Segundo os especialistas, a pele que é o maior órgão do corpo fica doente após a queimadura. Perde a capacidade de controle térmico, hidratação e proteção contra raios ultravioletas.
Além disso, diz Menezes, os enxertos de pele (quando a pele saudável de outra parte do corpo é usada para substituir a pele queimada) podem durar até dois anos para cicatrizar. Nesse período, podem cicatrizar bem ou não. Algumas aumentam de tamanho, formando queloide, outras ficam menores e limitam o movimento das articulações.
No último caso, o paciente pode não conseguir ter a mobilidade adequada de perna, braço e até pescoço.

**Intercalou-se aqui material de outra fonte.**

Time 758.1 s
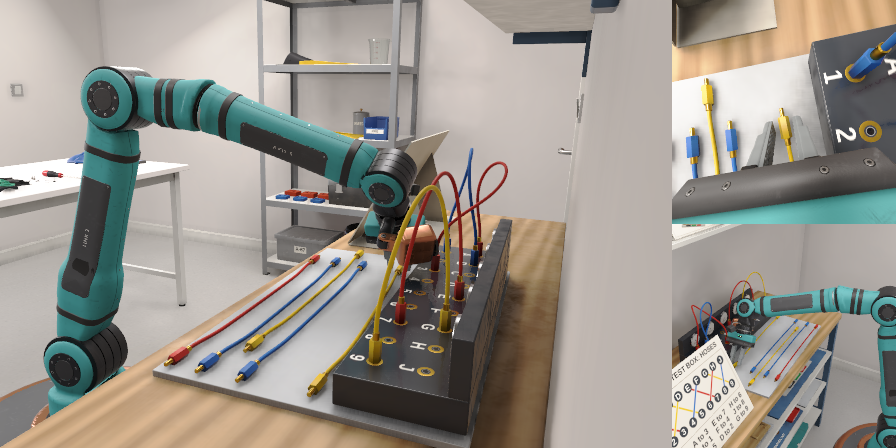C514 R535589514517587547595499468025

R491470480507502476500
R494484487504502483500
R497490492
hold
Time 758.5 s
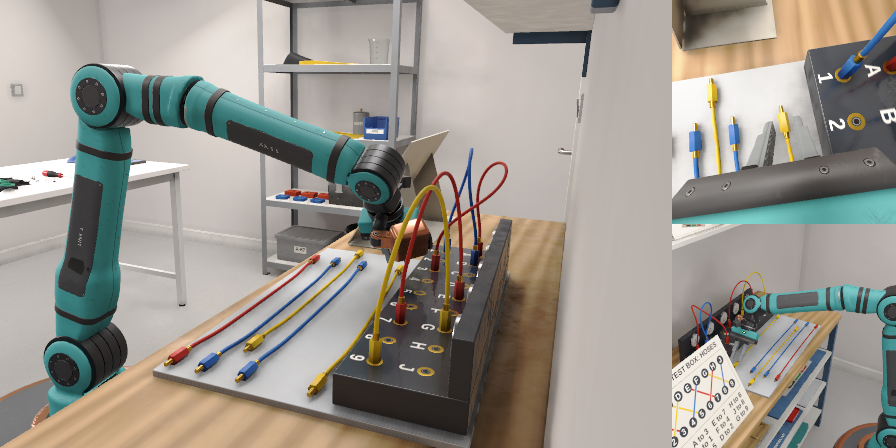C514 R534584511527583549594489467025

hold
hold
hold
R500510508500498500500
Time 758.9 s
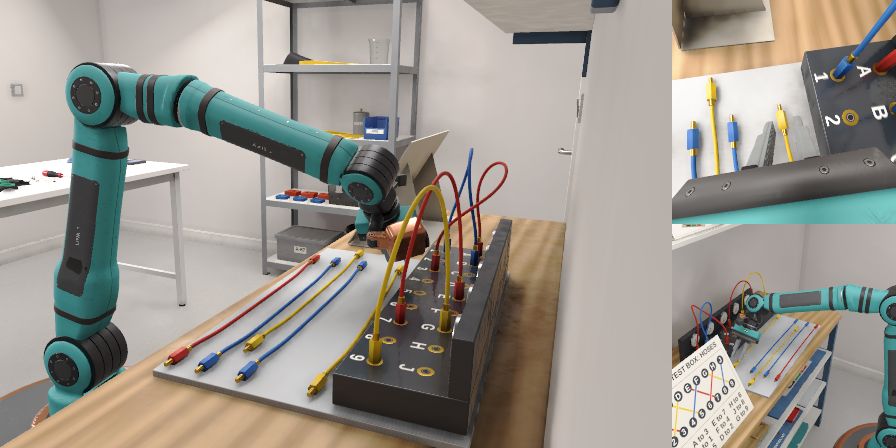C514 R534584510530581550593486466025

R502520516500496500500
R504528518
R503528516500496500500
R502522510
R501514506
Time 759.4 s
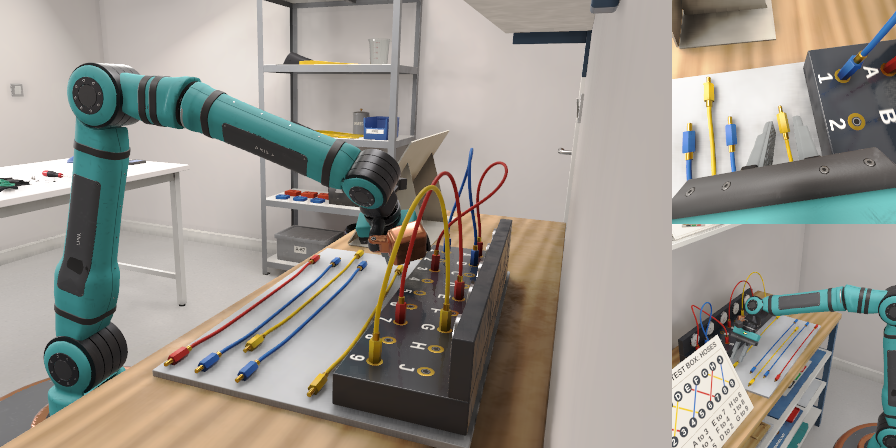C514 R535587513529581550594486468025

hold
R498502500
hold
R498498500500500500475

As sequelas, porém, não são apenas funcionais. As cicatrizes das queimaduras geram dificuldades de reinserção social. “A gente não consegue minimizar a aparência da cicatriz a ponto de parecer que não existe. A pele enxertada fica com tonalidade e aspecto diferentes. Às vezes a pessoa não vai conseguir emprego pelo aspecto das cicatrizes”, diz Menezes.
Continuar na escola, ser contratado em um emprego, usar o transporte público e aproveitar o lazer podem ser atividades que ficam mais difíceis para vítimas de queimaduras.
Alexandra fundou a Anaviq para dividir experiências e ajudar novos “queimados”, como se refere ao grupo. Em novembro de 2020, criou um abaixo-assinado online pela aprovação de uma lei que pedia a inclusão da pessoa com sequelas de queimaduras no Estatuto da Pessoa com Deficiência. A petição em 46 mil assinaturas.
“É um assunto chato de ser falado. Parece que a gente está se vitimizando, se colocando em um lugar de coitado. Mas não é, essa é uma realidade”, diz Alexandra. Ela afirma que os queimados não têm igualdade de condições em relação a pessoas sem cicatrizes, o que as enquadraria na lei.
O Projeto de Lei (PL) 4.558/2019 foi aprovado na terça-feira (15) na Câmara dos Deputados e será enviado para o Senado. O texto assegura às vítimas de queimaduras uma avaliação biopsicossocial que determina a gravidade das sequelas e se existe deficiência.
O PL também garante assistência integral pelo SUS (Sistema Único de Saúde) em todas as etapas do processo de recuperação.
Cerca de 1 milhão de pessoas sofrem queimaduras por ano no país. Destas, por volta de 150 mil dão entrada nos hospitais para internação, diz o médico Adorno, que representa a Sociedade Brasileira de Queimaduras.
Desde 2009, ele defende que os pacientes sejam considerados pessoas com deficiência. “São pessoas carentes de políticas públicas. É uma forma de ampará-los”, diz.
A OMS (Organização Mundial da Saúde) aponta que pessoas vivendo em condições de risco, tais como ambientes superlotados e de extrema pobreza são mais vulneráveis às queimaduras. Por outro lado, diz Adorno, essas pessoas precisam arcar com tratamentos longos, que incluem cirurgias, malhas compressivas, fisioterapia, apoio psicológico, protetor solar e hidratantes de preço alto.
Em audiência pública no Senado naquele ano, ele citou que as vítimas de queimaduras poderiam ter os mesmos benefícios que pessoas com deficiência, entre eles direito ao trabalho e ao passe livre, direito à educação, saúde e acessibilidade, além de direito a isenções fiscais e financiamento.